Still, the townspeople cringed -- and maybe that's what draws Meakem and his tech brethren to flock to Sewickley (pronounced by natives with two syllables, not three.) Unabashed American dream chasing, status climbing, maybe even a little bit of elitism. Hungry business people craving status, pleasuring in their connections, trading up.

Or, it could just mean that tech has grown up.

The gilded, go-go '90s are done, and with it has gone the image of the typical tech type, shaggy haired, jeans-clad 20-something with nothing but raw ambition and time.

If they weathered the dot.bust in 2001, they have something to show for it, not only experience, and a stash of cash and stocks, but more than likely, a wife and kids. Gone are the hard-charging days of pulling all-nighters and cashing in a few months later.

Touting it as a diverse community where there's a culture of acceptance of new ideas, tech residents say Sewickley is far removed from the exclusive elite conclave of weekend and summer homes for wealthy old families.

"It's not a staid old-money community," said one Sewickleyite who declined to be named and counts among her friends several tech executives and investors. "There are staid old money people there, but there's also an amazing number of active professionals who put their pants on and raise their kids like everyone else," she said.

The Quaker Valley school district, she added, has more economically disadvantaged students than Mt. Lebanon.
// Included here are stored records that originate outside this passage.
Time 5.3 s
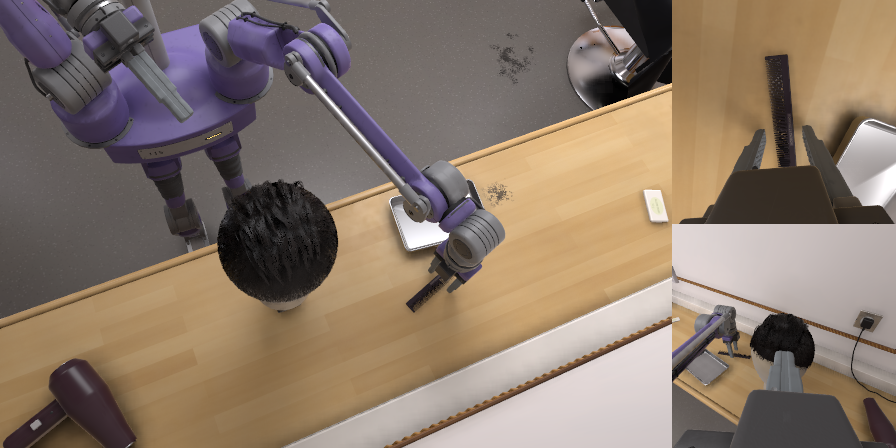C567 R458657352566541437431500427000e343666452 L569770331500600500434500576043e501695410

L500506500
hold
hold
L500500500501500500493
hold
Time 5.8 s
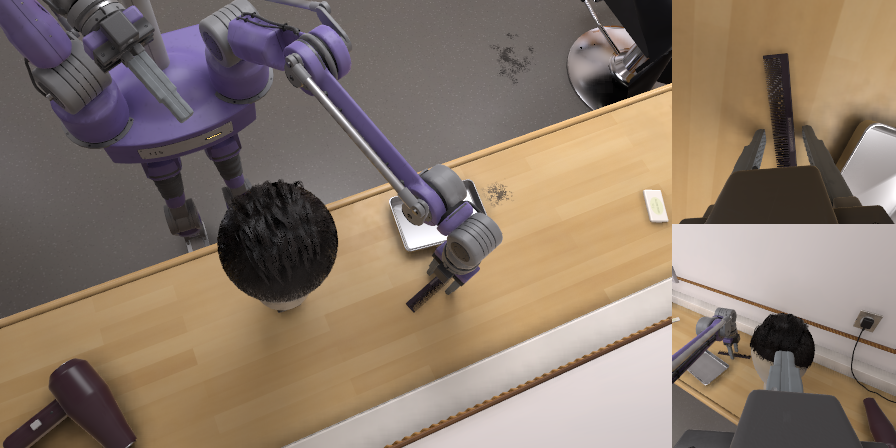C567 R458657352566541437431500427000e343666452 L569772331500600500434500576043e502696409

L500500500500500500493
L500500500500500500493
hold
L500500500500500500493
Indeed it does. Nearly 11 percent of Quaker Valley's students are classified as low-income -- they qualify for free or reduced-rate lunches or come from homes where the income is below the poverty line. In Mt. Lebanon, the figure is 2.2 percent.

It also houses a greater portion of minorities than its South Hills counterpart and is less affluent, too. Sewickley is 88 percent white compared with Mt. Lebanon's 96 percent, and Mt. Lebanon's median household income is $60,783 vs. $38,598 in the village of Sewickley.

Still, the image holds, and a Sewickley address symbolizes a semblance of arrival. As one technology consultant said, "I think people want to be a part of the establishment here."